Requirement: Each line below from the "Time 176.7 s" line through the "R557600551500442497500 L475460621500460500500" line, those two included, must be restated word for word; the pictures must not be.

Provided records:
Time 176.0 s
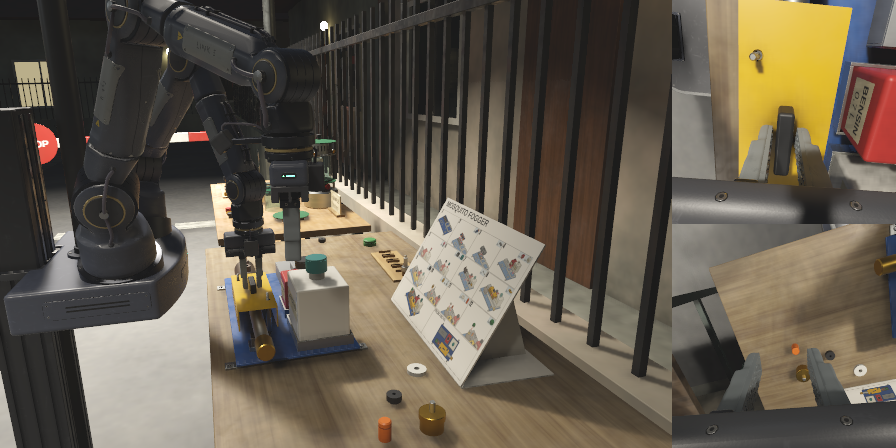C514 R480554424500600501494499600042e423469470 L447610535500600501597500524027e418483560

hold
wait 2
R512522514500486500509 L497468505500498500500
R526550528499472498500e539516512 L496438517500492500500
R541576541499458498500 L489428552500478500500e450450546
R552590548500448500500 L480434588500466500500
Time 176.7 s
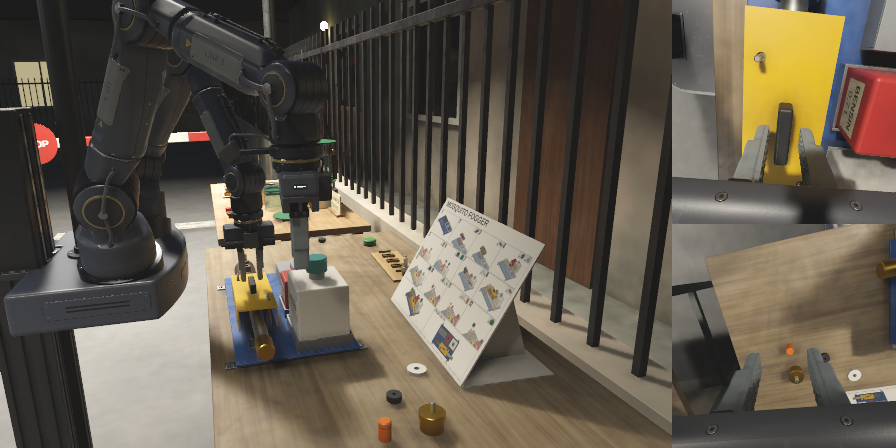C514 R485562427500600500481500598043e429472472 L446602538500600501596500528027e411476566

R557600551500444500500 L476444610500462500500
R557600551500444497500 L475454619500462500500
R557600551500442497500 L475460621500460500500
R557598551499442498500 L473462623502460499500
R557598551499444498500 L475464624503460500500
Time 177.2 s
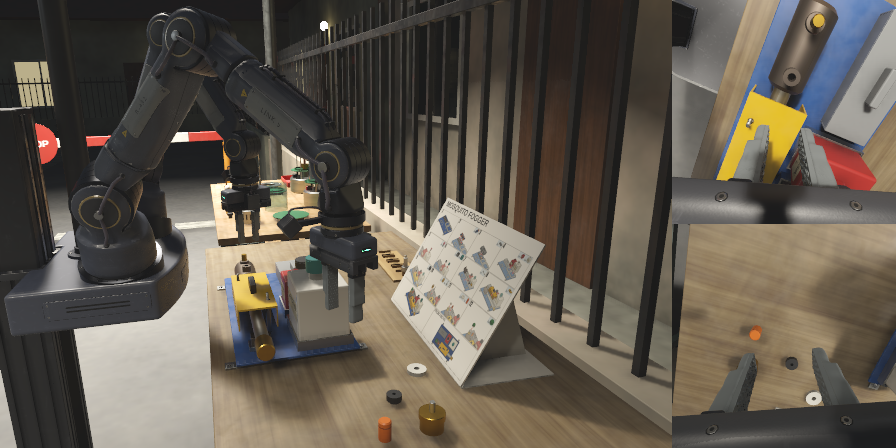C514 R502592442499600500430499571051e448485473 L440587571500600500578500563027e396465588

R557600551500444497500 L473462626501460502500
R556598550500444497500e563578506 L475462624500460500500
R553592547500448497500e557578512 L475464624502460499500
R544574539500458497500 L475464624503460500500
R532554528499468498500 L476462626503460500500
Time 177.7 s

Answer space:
Time 176.7 s
C514 R485562427500600500481500598043e429472472 L446602538500600501596500528027e411476566

R557600551500444500500 L476444610500462500500
R557600551500444497500 L475454619500462500500
R557600551500442497500 L475460621500460500500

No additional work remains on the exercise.